So far everything is as before. Dirichlet boundary conditions are handled in the matrix through changing all rows associated with boundary degrees of freedom to unit rows - associated columns are not changed so the matrix will not be symmetric anymore. For solving the system we need to modify the right hand side and the initial guess for the iterative solver to include the boundary values (to counter the missing symmetry). We can use the first of the three versions of the setConstraints methods on the scheme class discussed in the section on more general boundary conditions.

[9]:
op.setConstraints(sol)

# setup the right hand side
rhs = sol.copy()
op(sol,rhs)
rhs *= -1
op.setConstraints(rhs)
lin.solve(rightHandSide=rhs,target=sol)
sol.plot()
_images/solversInternal_nb_19_0.jpg

Let’s revisit our two implementations of the Newton method discussed above but with Dirichlet conditions on the whole boundary:

[10]:
scheme = galerkin([a == bf, DirichletBC(space,exact)], solver='cg')

First version with scheme.linear:

[11]:
u_h.interpolate(2)                        # start with the boundary conditions at the top
scheme_cls = Scheme1(scheme,u0=u_h)
info = scheme_cls.solve(target=u_h)
printResult("Dirichlet, Newton 1",u_h-exact,info)
Dirichlet, Newton 1 L^2, H^1 error: 1.17658e-06, 1.83002e-04
         solver info= {'iterations': 4, 'linear_iterations': 414}

and using the linearized operator:

[12]:
u_h.interpolate(2)
scheme_cls = Scheme2(scheme,u0=u_h)
info = scheme_cls.solve(target=u_h)
printResult("Dirichlet, Newton 2",u_h-exact,info)
0 994.7300931673126
1 14.080846388373416
2 0.005556564215679982
3 1.0225993011519528e-09
4 0.0
Dirichlet, Newton 2 L^2, H^1 error: 1.17659e-06, 1.83002e-04
         solver info= {'iterations': 4, 'linear_iterations': 518}

Other internal solvers (petsc)

The following requires that a PETSc installation was found during the configuration of dune.

[13]:
from dune.common.checkconfiguration import assertCMakeHave, ConfigurationError
try:
    assertCMakeHave("HAVE_PETSC")
    petsc = True
except ConfigurationError:
    print("Dune not configured with petsc - skipping example")
    petsc = False

We provide internal bindings to parts of the PETSc package and show this first. How to make use of petsc4py is shown in a later section.

Switching to a storage based on the PETSc solver package and solving the system using the dune-fem bindings can be achieved by using the storage argument to the space constructor.

Note

We can use the ufl forms we already have defined.
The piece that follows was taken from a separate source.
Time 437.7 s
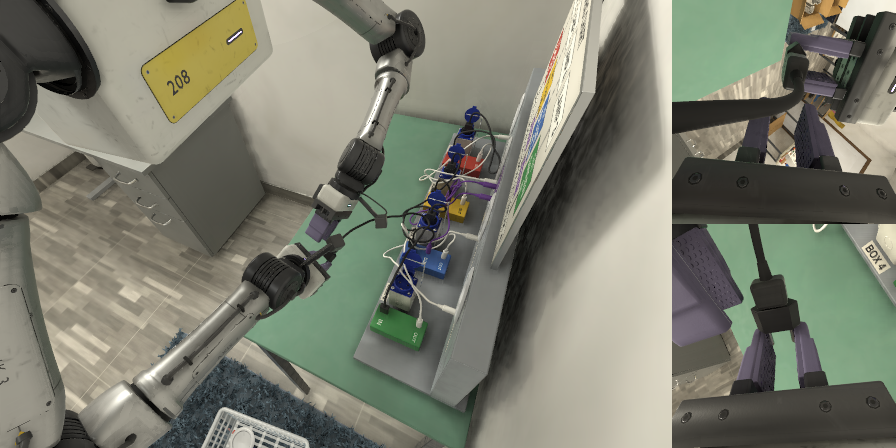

Normally the space to use is extracted from the form but this can be overwritten by providing a space argument during scheme construction.

We’ll use Dirichlet BCs at the left boundary only:

[14]:
if petsc:
    spacePetsc = lagrange(gridView, order=2, storage='petsc')
    # We use an sor preconditioner:
    schemePetsc = galerkin([a == bf+bg, DirichletBC(space,exact,2)],
                           space=spacePetsc, solver="cg",
                           parameters={"linear.preconditioning.method":"hypre"})
    uPetsc_h = spacePetsc.interpolate(2, name='u_h')
    info = schemePetsc.solve(target=uPetsc_h)
    printResult("PETSc",uPetsc_h-exact,info)
PETSc L^2, H^1 error: 1.17613e-06, 1.83002e-04
         solver info= {'converged': True, 'iterations': 4, 'linear_iterations': 22, 'timing': [0.078187787, 0.049722907000000004, 0.02846487999999999]}

Other internal solvers (istl)

We can just as easily use the dune-istl package to solve the system (dune-istl should be available when installing dune-fem).

Tip

instead of changing the storage in the space requiring some extra compilation it is also possible to provide the solver information directly to the scheme as shown here.

[15]:
spaceIstl = lagrange(gridView, order=2, storage='istl')
# We use an amg preconditioner:
schemeIstl = galerkin(a == bf+bg, solver=("istl","cg"),
                      parameters={"linear.preconditioning.method":"amg-jacobi"})
u_h.interpolate(2)
info = schemeIstl.solve(target=u_h)
printResult("Dune-Istl",u_h-exact,info)
Dune-Istl L^2, H^1 error: 1.17597e-06, 1.83002e-04
         solver info= {'converged': True, 'iterations': 4, 'linear_iterations': 42, 'timing': [0.102353043, 0.018539511, 0.083813532]}

Parameters for fine-tuning the internal solvers

Sometimes it is necessary to extract which parameters were read and which values were used, e.g., for debugging purposes like finding spelling in the parameters provided to a scheme. Note that this information can only be reliably obtained after usage of the scheme, e.g., after calling solve as shown in the example below. To add logging to a set of parameters passed to a scheme one simply needs to add a logging key to the parameter dictionary provided to the scheme with a tag (string) that is used in the output.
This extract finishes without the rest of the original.